Some search terms that lead to hits look like sections of questions that students have just thrown into Google. A lot of the enjoyment I get out of writing posts is explaining complicated things. When I was a post-graduate student I enjoyed demonstrating in practical or field classes, for the same reason. There my job was to work alongside the formal teaching provided by the lecturer, helping with student’s understanding. When I get feedback that my blogs are helping in a similar way, I’m very pleased.

As well as indulging the bits of my brain that are still full of geology, blogging has allowed me to learn new skills. Regular practice of writing must have done me some good; I’m quicker at it certainly, also more likely to delete text during review. I now realise that writing is more about what you leave out than what you add – a sign I am no longer a complete novice. I think more about structure than I used to; I’m more likely to start writing an outline rather than just pile in with writing text. My default structure that has diffused into me from years of reading the Economist is: <opening paragraph with context, striking image/story/etc> <facts and explanation> <closing paragraph, summary and link back to opening paragraph>.  It works, but at some point I’ll feel the need to try something different.
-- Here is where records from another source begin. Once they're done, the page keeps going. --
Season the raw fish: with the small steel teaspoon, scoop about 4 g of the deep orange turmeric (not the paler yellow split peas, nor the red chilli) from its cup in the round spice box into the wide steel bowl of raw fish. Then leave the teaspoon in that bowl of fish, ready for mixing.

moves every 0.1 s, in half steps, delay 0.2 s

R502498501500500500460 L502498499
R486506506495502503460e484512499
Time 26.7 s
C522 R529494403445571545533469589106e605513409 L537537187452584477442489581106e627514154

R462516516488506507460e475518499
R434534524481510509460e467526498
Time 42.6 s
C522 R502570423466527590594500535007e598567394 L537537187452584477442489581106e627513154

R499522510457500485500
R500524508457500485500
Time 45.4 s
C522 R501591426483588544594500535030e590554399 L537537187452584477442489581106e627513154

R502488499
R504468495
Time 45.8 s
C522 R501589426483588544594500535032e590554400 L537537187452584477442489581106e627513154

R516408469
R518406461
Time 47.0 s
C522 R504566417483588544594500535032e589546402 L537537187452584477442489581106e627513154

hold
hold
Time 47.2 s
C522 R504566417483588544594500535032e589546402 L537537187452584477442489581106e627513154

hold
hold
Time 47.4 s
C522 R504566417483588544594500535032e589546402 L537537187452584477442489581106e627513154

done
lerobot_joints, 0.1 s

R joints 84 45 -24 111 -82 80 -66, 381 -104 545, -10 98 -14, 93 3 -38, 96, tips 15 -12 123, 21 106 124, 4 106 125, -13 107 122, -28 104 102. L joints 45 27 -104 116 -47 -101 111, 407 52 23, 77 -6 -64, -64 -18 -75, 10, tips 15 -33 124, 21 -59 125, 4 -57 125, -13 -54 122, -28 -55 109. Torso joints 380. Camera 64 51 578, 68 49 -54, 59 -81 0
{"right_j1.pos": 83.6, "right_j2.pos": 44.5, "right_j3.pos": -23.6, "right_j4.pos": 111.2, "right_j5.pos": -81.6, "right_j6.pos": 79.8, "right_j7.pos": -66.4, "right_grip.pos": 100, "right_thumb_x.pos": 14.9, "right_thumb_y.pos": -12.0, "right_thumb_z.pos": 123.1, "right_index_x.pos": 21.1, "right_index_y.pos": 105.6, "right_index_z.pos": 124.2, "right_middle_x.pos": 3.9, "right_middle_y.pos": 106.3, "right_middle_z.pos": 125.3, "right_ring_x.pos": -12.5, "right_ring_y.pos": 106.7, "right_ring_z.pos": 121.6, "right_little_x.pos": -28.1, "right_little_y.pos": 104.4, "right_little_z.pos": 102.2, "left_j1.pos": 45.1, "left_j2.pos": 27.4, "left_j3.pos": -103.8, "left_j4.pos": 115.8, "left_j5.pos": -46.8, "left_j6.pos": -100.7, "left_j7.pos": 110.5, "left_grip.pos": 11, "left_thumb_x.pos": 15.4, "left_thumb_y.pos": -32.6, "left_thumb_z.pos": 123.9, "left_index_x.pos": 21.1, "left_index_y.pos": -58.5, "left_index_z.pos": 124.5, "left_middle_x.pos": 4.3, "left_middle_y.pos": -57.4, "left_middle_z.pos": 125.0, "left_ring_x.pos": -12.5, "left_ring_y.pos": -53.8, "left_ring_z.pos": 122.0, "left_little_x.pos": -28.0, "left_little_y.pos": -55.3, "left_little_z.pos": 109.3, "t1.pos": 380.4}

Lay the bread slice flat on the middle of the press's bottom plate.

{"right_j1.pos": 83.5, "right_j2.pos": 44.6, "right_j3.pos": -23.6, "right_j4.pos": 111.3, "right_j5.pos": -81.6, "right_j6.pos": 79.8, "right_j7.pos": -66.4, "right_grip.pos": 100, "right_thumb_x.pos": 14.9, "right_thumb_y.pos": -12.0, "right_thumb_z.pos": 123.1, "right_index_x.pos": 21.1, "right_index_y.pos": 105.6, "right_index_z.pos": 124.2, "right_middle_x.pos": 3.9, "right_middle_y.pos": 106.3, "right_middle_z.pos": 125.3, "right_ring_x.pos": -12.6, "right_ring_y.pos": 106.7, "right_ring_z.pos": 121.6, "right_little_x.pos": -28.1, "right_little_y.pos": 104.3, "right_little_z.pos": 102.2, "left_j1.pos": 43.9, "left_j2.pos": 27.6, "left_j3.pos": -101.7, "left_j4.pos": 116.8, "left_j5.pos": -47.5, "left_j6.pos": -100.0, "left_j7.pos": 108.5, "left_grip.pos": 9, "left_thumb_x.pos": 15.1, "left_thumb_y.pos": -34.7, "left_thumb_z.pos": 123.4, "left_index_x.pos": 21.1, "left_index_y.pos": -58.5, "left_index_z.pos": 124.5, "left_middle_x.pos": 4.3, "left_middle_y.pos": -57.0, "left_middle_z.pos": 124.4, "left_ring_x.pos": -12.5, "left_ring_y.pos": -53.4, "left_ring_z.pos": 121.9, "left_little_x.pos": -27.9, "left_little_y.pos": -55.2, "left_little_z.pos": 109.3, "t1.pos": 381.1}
One of the things motivating me to blog is a strong case of book-envy. A number of my friends from university have written books. While I may never find the time, or discover a suitable subject, or acquire the skills to keep a reader’s attention for hundreds of pages, my blogging might be a step towards becoming a published author one day. In the meantime I can tell myself that books are sooooo twentieth century.

What next? More of the same I think. One of the nice things about the blogosphere is that putting in the work seems to makes a difference. The people who have put the most work in for the longest are the ones with the most Twitter followers, the biggest profile. In such a meritocracy I need to keep plugging away, improving and keep trying to produce interesting well-written posts and see what happens. This isn’t my day-job so anything is a bonus.

Some sort of fossil thingy

I get nervous if a blog post doesn’t have enough photos in. Had you noticed?

A staple of scientific blogging is writing about specific scientific papers. I’ll be doing a lot more of this and I like the idea of focussing on open access papers, or to be precise papers that are available on the internet. I like the idea of guiding folk without access to university libraries towards real-live scientific papers. I may follow some specific themes with these posts such as “how mountains die”, eclogites and how granites intrude.

My blogging is guided by my academic experience, hence the hard-rock bias. Often I catch-up with a subject and see how it has progressed since I studied it in the 1990s. Posts that talk about what ‘people used to think’ and what ‘we know realise’ are tracing my own journey of discovery. At some point I will write about my own PhD research as well. I’ve referred to it occasionally, but for some reason I’ve never got into it. One day I’ll bore you silly with the west of Ireland, the glories of Currywongaun and how I argued with a zircon and won.

Enough. Having talked about the importance of structure, I’m worried I’ll prove my point with a long rambling post that goes nowhere. I’ll wrap-up with a request. On the Internet, concentrated attention and thought is a precious resource, so I know I’m asking you a biiiig favour – please provide a spot of feedback on this blog. What do you like, what do you dislike, what would you like to see more of?*

*Please don’t be taken in my British self-deprecation. I think many of my posts here are really rather good, I’m just not comfortable saying so in public except in small italic font. I know this blog could be even better though, so I’m not looking for encouragement (although its always nice) so much as genuine constructive criticism and suggestions of new avenues to explore. Thanks!